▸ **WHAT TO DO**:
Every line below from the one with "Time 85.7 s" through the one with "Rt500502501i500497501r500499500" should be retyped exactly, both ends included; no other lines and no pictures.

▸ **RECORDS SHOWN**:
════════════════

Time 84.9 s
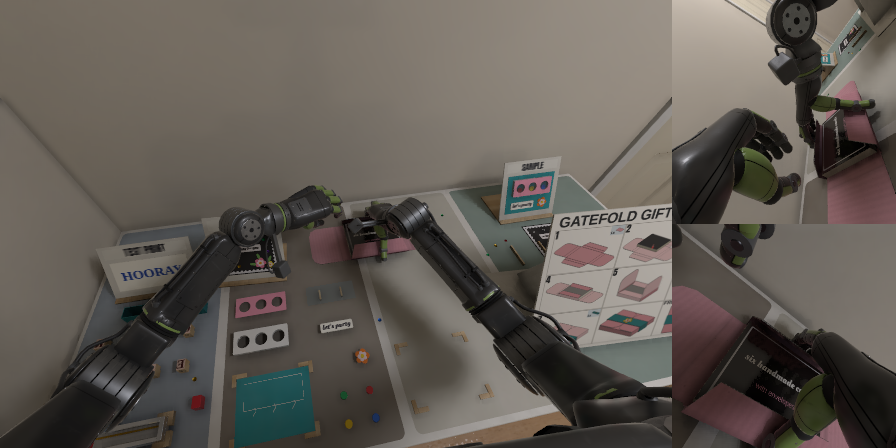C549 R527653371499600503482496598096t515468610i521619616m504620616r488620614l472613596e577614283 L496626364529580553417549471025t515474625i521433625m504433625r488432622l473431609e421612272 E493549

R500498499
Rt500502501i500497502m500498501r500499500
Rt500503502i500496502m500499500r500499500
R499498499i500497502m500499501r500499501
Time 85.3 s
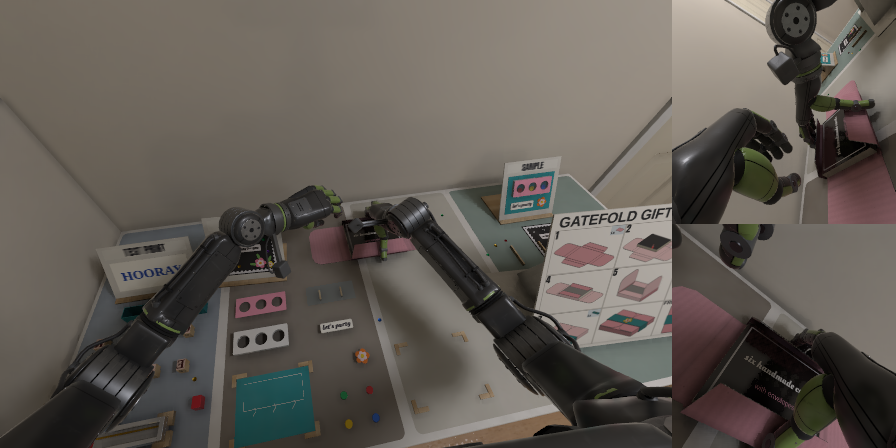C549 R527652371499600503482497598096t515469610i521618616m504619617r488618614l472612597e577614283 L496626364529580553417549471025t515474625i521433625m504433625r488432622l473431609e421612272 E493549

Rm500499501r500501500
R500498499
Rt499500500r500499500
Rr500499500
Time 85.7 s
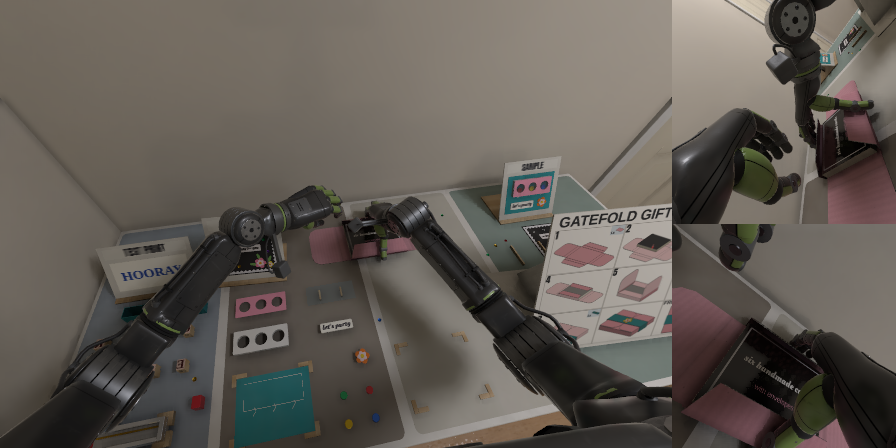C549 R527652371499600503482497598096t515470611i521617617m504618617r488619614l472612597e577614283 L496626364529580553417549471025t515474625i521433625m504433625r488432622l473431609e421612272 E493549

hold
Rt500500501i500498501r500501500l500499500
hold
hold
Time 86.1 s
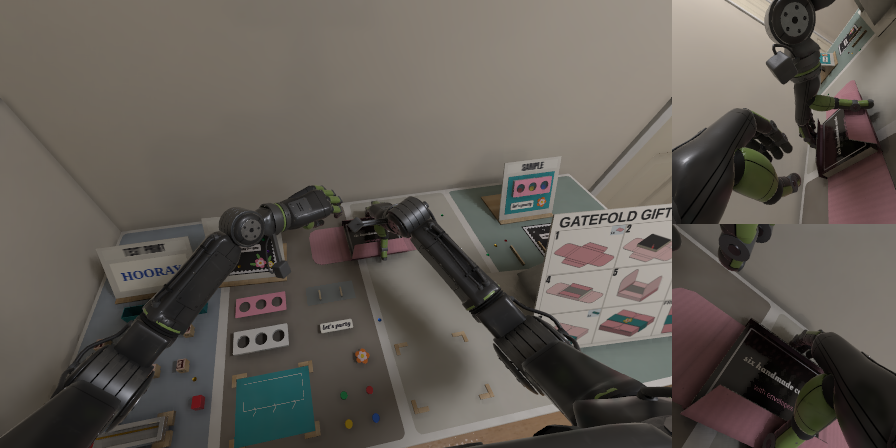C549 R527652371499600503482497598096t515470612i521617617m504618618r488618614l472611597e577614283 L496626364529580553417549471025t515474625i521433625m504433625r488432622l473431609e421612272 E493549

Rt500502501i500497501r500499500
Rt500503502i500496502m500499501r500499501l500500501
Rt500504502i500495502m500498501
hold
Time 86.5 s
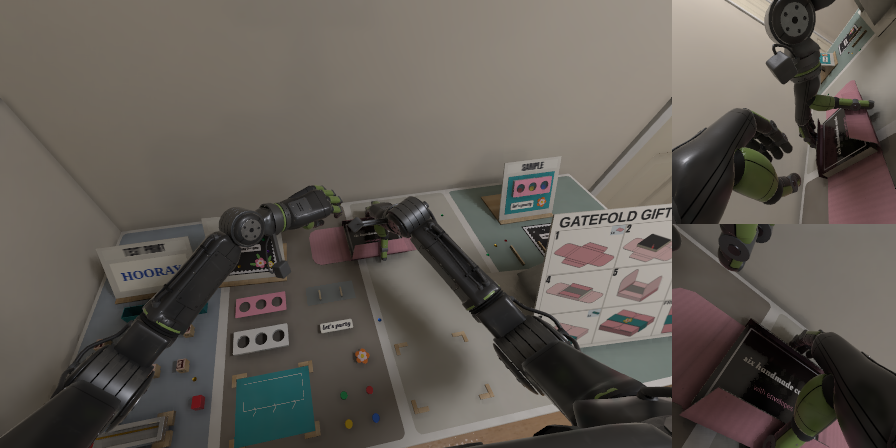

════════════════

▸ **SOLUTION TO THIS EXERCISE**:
Time 85.7 s
C549 R527652371499600503482497598096t515470611i521617617m504618617r488619614l472612597e577614283 L496626364529580553417549471025t515474625i521433625m504433625r488432622l473431609e421612272 E493549

hold
Rt500500501i500498501r500501500l500499500
hold
hold
Time 86.1 s
C549 R527652371499600503482497598096t515470612i521617617m504618618r488618614l472611597e577614283 L496626364529580553417549471025t515474625i521433625m504433625r488432622l473431609e421612272 E493549

Rt500502501i500497501r500499500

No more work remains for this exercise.